Re: Revised SKOS-based translation table proposal from Richard Cyganiak on 2011-12-08 (public-rdb2rdf-wg@w3.org from December 2011)

From: Richard Cyganiak <richard@cyganiak.de>
Date: Thu, 8 Dec 2011 22:31:19 +0000
To: Souripriya Das <souripriya.das@oracle.com>
Cc: <public-rdb2rdf-wg@w3.org>
Message-Id: <6934351B-0015-494E-BCF4-F37DEAF82D1F@cyganiak.de>
Hi Souri,

This kind of “partial map” is a new requirement that was never mentioned before. It's a significant change compared to any previous proposal, including your own previous proposals.
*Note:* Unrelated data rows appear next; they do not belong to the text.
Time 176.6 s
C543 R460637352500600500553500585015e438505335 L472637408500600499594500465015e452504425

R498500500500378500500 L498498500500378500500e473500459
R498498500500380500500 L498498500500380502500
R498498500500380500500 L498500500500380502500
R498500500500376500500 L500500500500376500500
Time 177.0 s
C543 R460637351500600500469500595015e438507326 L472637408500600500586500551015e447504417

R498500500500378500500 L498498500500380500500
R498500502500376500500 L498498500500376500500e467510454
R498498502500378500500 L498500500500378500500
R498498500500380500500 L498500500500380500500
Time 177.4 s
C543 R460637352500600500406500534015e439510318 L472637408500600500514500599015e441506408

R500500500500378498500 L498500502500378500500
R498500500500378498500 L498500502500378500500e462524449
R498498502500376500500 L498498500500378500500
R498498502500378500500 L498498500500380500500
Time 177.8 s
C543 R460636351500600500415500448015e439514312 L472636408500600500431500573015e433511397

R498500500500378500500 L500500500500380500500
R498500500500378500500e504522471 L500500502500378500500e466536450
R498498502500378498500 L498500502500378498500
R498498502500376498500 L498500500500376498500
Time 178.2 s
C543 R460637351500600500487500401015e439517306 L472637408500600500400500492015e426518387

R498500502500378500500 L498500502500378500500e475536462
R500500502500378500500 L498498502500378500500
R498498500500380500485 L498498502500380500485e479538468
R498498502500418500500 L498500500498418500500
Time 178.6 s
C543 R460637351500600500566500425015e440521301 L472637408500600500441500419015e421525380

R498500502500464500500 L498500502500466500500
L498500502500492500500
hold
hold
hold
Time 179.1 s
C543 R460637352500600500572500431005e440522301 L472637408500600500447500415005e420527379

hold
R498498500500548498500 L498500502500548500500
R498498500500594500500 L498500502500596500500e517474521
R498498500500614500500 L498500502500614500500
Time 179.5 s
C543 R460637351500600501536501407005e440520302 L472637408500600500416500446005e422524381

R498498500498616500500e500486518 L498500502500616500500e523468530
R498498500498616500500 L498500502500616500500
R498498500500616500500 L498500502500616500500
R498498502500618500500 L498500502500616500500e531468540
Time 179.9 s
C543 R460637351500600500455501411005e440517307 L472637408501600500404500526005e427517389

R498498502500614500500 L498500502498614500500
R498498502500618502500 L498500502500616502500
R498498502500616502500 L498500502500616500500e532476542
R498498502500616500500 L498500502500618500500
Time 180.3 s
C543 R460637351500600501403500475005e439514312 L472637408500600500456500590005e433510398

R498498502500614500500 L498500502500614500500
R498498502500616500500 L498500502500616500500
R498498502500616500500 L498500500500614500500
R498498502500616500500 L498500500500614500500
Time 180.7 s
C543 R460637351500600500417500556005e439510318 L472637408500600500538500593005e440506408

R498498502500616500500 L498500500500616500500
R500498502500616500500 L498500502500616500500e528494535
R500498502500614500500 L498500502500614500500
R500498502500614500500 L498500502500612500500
I don't think that we should talk about such changes after Last Call. That is orthogonal to the question of how to best express translation tables.

That being said, the example is also poor modelling. The subject IRIs should be created according to a single consistent rule. The “official” IRIs can then be connected to the “local” ones using owl:sameAs, or perhaps more appropriately foaf:homepage. (The website of a city is not the same as the city, and using the identifier for one to identify the other is not a practice I would encourage.)

I have never come across any RDF dataset that uses such “partial mappings” in its identifiers, so I would dispute your assertion that it's a critical requirement.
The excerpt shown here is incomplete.